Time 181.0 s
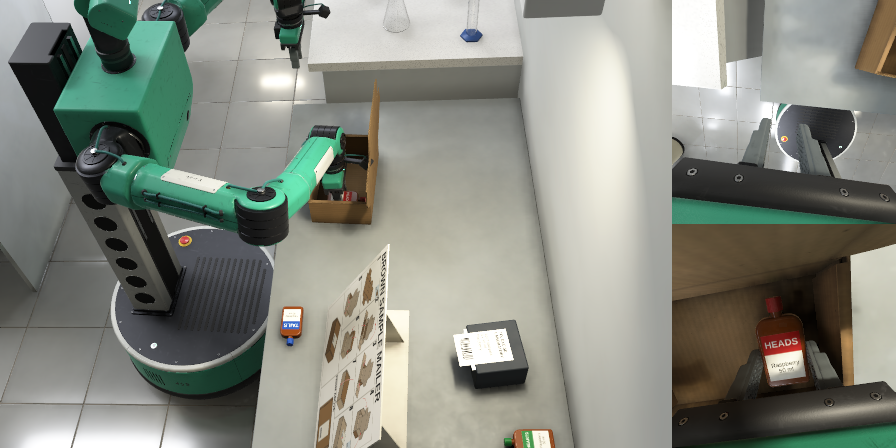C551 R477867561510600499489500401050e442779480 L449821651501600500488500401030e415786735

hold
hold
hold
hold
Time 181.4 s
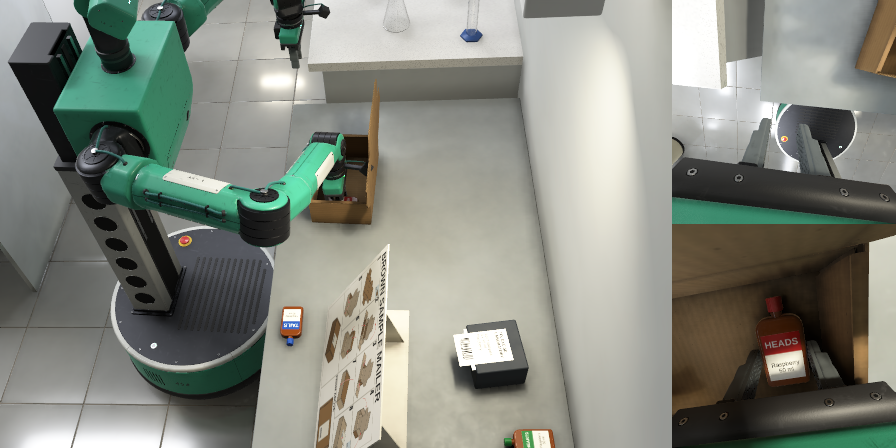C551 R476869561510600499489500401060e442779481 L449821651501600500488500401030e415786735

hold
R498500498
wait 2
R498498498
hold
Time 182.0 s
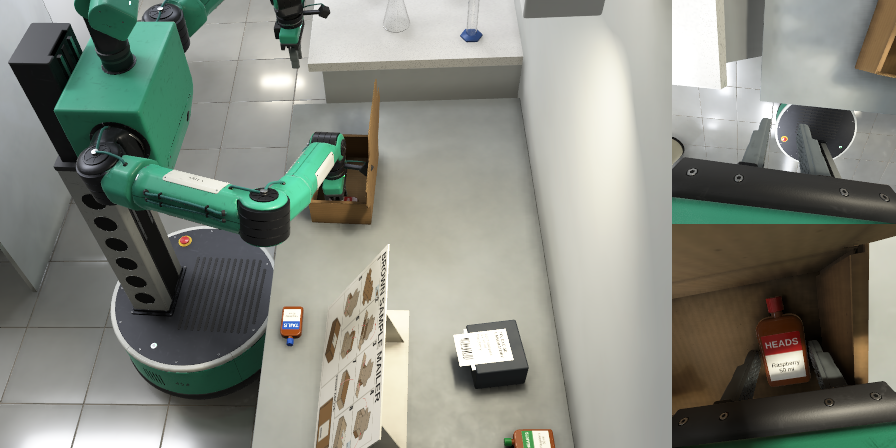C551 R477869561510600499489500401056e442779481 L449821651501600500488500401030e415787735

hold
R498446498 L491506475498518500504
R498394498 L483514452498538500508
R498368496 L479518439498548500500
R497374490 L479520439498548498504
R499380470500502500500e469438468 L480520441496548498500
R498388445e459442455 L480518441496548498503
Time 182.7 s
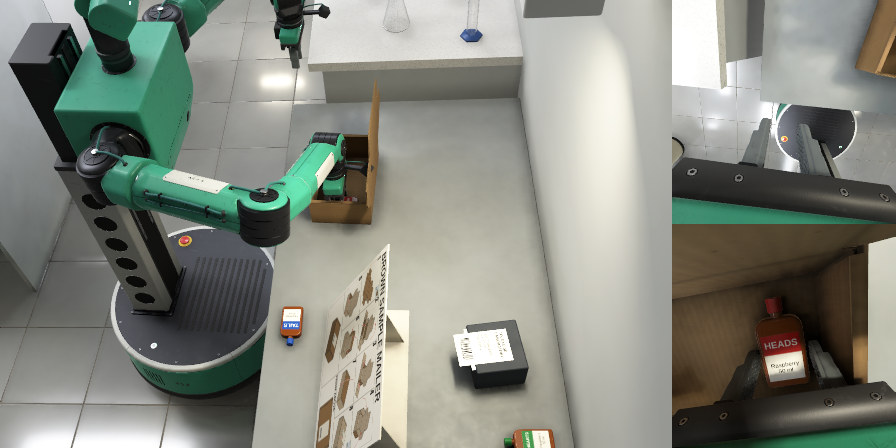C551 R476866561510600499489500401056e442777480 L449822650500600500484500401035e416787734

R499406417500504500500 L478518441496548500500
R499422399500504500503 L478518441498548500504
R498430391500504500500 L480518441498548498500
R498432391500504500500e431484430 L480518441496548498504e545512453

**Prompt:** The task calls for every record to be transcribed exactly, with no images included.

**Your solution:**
Time 181.0 s
C551 R477867561510600499489500401050e442779480 L449821651501600500488500401030e415786735

hold
hold
hold
hold
Time 181.4 s
C551 R476869561510600499489500401060e442779481 L449821651501600500488500401030e415786735

hold
R498500498
wait 2
R498498498
hold
Time 182.0 s
C551 R477869561510600499489500401056e442779481 L449821651501600500488500401030e415787735

hold
R498446498 L491506475498518500504
R498394498 L483514452498538500508
R498368496 L479518439498548500500
R497374490 L479520439498548498504
R499380470500502500500e469438468 L480520441496548498500
R498388445e459442455 L480518441496548498503
Time 182.7 s
C551 R476866561510600499489500401056e442777480 L449822650500600500484500401035e416787734

R499406417500504500500 L478518441496548500500
R499422399500504500503 L478518441498548500504
R498430391500504500500 L480518441498548498500
R498432391500504500500e431484430 L480518441496548498504e545512453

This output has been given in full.